Her apron had once been white and was now gray and brown and even red with blood, where Enrique had a nosebleed from crying for too long. She was not soft. Her shoulder was hard like the pig’s ham, the top of the leg.
Gustave said, “I seen your knife. I got a pig.”
Crouched in the weeds beside him, she slit the pig’s belly, and the entrails steamed until she threw them into the swaying water. Oil slicks washed past like islands of rainbow. Branches and roof shingles and sometimes a body, floating facedown, brought to the surface by the air trapped under the shirt, like pillows sewn under the cloth. Only the back and shoulders and thighs showed. Dress or coat stretched tight.
Gustave watched the ribs. Net wrenched the knife into the side meat. “Them soldiers come back, they smell smoke. Hurry.”
She chopped at the soft flesh and he held up the hams that were not ham yet. Ham was pink and feathery and salty. This meat was slippery, and somehow he could see through the thin parts to the bone.

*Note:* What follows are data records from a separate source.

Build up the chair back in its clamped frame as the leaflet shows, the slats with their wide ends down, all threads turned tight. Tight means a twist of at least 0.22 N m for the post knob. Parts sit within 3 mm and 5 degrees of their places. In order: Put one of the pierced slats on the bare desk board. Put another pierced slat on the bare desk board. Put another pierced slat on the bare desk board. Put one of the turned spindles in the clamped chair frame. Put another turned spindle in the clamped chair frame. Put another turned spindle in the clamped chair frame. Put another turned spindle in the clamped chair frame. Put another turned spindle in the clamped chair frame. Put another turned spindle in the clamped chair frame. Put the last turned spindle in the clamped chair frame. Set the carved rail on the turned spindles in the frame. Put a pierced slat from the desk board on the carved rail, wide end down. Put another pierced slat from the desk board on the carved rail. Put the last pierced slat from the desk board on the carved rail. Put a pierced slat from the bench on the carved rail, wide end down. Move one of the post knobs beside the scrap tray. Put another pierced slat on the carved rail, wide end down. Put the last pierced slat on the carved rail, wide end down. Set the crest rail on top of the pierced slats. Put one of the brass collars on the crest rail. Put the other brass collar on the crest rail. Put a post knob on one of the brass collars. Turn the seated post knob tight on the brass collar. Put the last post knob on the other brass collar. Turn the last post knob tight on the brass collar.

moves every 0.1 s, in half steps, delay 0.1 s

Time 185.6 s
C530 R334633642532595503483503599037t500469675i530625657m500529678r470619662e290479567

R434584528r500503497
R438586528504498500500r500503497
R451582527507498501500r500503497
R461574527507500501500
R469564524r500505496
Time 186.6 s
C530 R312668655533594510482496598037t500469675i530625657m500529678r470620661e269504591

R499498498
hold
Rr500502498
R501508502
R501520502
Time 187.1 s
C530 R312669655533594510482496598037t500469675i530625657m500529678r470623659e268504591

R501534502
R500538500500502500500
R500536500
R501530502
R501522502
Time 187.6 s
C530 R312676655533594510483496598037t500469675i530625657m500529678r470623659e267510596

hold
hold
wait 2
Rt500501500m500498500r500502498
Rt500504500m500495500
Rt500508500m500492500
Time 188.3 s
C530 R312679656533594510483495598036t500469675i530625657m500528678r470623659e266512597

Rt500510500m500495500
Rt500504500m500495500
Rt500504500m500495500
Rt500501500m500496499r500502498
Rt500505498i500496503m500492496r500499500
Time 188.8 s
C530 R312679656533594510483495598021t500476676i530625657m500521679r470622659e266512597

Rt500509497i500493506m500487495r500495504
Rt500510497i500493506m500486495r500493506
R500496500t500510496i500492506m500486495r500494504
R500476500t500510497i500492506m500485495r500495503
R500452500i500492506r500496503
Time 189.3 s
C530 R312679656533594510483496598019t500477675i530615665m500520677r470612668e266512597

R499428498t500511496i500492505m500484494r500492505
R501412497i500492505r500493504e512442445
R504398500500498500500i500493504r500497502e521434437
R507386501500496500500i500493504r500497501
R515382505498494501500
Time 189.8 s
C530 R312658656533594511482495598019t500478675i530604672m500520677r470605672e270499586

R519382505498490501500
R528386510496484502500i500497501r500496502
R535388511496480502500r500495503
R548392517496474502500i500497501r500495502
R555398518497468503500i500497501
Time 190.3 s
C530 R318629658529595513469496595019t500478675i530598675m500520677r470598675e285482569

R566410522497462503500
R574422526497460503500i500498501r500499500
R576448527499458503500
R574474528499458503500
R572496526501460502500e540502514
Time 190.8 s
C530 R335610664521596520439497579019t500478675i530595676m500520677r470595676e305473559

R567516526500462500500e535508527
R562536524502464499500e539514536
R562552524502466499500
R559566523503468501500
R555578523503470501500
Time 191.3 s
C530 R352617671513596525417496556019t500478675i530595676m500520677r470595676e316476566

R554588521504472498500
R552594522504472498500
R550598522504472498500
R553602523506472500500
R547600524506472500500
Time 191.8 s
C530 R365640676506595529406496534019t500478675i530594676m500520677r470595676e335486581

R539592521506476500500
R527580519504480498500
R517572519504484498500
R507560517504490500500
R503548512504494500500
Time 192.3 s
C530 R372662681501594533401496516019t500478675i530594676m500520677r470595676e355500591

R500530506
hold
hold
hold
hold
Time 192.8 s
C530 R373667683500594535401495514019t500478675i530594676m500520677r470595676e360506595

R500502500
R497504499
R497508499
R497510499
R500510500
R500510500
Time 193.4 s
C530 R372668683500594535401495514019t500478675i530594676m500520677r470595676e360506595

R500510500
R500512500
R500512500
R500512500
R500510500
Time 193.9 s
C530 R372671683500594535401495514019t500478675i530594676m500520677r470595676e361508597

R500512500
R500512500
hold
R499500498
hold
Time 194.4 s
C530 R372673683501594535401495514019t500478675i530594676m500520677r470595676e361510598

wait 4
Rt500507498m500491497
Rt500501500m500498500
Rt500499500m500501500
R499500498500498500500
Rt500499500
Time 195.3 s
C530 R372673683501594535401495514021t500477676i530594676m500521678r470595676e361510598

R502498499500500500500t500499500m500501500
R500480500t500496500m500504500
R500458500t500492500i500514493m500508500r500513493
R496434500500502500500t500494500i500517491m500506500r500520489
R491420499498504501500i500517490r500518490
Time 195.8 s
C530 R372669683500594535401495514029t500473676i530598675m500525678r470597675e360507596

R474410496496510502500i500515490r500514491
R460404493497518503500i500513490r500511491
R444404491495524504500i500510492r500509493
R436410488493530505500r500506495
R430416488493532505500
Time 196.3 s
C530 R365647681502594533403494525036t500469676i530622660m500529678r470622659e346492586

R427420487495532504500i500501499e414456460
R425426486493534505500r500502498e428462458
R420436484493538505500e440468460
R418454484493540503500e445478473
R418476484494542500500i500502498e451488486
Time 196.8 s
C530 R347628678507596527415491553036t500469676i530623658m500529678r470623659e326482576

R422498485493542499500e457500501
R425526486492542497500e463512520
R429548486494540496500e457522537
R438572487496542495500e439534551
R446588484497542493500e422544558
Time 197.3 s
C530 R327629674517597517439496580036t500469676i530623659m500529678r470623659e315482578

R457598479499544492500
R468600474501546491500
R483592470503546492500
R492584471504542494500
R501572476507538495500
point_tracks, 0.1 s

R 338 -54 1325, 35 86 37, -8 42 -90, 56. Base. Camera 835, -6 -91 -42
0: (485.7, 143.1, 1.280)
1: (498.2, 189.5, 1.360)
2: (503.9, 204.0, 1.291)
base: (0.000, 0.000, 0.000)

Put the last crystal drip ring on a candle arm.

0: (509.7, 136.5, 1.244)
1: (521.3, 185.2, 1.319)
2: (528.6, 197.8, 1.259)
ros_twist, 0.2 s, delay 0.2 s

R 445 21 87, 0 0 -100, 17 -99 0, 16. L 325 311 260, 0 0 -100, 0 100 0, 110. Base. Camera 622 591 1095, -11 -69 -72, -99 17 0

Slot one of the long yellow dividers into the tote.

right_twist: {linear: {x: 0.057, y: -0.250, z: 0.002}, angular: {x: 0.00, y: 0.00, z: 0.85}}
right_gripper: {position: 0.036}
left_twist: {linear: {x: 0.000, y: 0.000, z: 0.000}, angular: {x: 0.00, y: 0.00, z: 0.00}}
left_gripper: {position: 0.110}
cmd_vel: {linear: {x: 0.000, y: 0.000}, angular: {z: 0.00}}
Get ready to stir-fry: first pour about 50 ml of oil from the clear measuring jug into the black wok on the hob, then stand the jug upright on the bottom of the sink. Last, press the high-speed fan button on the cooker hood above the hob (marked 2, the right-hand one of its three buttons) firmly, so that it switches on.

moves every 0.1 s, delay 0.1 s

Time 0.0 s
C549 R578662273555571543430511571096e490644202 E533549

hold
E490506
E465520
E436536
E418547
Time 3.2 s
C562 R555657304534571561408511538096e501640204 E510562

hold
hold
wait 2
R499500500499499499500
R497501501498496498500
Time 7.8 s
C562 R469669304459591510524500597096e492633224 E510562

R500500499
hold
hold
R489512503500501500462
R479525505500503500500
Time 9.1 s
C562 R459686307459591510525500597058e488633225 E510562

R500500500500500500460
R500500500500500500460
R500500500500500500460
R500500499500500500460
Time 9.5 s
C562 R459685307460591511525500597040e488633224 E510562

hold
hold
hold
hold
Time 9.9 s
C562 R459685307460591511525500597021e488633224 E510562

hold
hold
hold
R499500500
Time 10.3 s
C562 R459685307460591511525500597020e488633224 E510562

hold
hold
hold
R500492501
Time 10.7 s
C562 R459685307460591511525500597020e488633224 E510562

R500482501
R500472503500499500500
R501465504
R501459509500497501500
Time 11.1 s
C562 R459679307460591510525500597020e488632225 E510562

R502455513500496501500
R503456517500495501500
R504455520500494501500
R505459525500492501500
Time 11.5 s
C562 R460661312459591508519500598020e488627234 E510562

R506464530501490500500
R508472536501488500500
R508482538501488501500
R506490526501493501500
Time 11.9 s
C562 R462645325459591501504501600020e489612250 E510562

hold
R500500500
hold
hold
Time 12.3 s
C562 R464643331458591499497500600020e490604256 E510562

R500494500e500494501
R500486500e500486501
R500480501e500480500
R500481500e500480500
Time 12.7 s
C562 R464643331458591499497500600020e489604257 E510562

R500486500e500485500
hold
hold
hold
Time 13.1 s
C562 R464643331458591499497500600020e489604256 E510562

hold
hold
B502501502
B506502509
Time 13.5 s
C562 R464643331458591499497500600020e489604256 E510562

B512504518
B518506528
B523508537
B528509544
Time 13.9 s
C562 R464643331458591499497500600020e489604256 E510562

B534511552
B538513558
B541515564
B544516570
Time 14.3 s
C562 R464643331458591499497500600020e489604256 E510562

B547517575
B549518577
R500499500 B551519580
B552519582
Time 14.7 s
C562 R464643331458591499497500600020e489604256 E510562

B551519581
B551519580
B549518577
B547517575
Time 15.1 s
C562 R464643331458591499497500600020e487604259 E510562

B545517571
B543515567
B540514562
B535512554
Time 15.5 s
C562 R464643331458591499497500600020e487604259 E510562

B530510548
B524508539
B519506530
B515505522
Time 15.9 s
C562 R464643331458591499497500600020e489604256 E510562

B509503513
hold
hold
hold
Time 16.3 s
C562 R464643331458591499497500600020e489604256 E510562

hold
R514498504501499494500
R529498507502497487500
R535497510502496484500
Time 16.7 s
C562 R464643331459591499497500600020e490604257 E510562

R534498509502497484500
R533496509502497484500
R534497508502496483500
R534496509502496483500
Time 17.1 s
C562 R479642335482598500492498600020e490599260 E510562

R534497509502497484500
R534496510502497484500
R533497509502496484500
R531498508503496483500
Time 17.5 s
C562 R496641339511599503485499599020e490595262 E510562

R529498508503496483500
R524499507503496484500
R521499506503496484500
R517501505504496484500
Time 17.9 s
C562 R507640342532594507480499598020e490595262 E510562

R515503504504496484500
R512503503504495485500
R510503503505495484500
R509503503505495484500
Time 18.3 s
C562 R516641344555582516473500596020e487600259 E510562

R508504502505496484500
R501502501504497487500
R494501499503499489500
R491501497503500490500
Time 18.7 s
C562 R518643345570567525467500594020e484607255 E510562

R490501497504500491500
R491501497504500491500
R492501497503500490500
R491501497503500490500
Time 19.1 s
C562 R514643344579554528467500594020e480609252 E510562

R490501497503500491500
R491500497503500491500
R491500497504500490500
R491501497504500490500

Net cradled more bloody meat in her apron and headed up the levee to the embers she had never let die since the boat had dropped them there, on the narrow rise of land that looked like a long road. Gustave had tried to walk it once when the soldiers first left, but when he looked back and couldn’t see any of the people, Net’s tignon like a puff of smoke rising from her head, the old man’s white handkerchief laid on his forehead, he stopped. Ahead was nothing, only the levee thin and green, drowned trees on one side, and brown water sliding past near his feet.
He washed his face now, in his kitchen, and leaned over the sink. Then he got out the piece of paper from the top drawer. The ten numbers. He dialed carefully, his finger barely fitting inside the circle, the metal pinching his skin. The cricket trill of ringing. Then a voice. “Hey.”
Gustave said, “Hello. Victor. This your grandpère.”
Then the voice said, “Gotcha. If you gettin this message, you ain’t gettin me. Leave me the digits.”
HE WALKED BACK toward Enrique’s house. The men were still at the table, waiting for him, their cigarettes red embers in the dark.
Was his grandson sleeping? Hungry? Where was he? In a car? Wearing his headphones? If he woke up and his mother wasn’t there, it wouldn’t be the first time.
Inside the house, Marie-Claire had tied something around Glorette’s jaw. Her mouth was closed now. “No purse? Nothing?” he asked, and Marie-Claire shook her head.
Gustave didn’t even know where she lived. No address, no license on his daughter. He looked at her bare toes, her cracked heels. She’d walked enough miles, as if she lived in another time. The men had gathered around Lafayette’s truck now. They had to go get her son.
Sidney Chabert might know where he was.
THEY SAW HIM walking along the road that led back into Rio Seco. Dark back gleaming with sweat. Gustave was sitting in the truckbed, on a crate, his back to the cab. He said to Reynaldo, “Where his shirt?”
Reynaldo said, “Back here. He wrapped her up in it, when he was carrying her.”
When Lafayette’s truck came upon Sidney, he stopped and stared straight ahead, as if at a rabbit. He was afraid they didn’t believe his story. He was afraid they were going to kill him. Rio Seco people knew Sarrat was another world. Some of them maybe knew how Enrique and Gustave had gotten here, about the man Enrique had killed in Louisiana, from the stories Sarrat daughters had told to Rio Seco fools who thought the girls were country and pretty and light-skinned and dim-witted.
“Where she live now?” Gustave called hoarsely to Sidney.
“Jacaranda Gardens,” Sidney said.
“Show me where,” Gustave said. “I want my grandson.”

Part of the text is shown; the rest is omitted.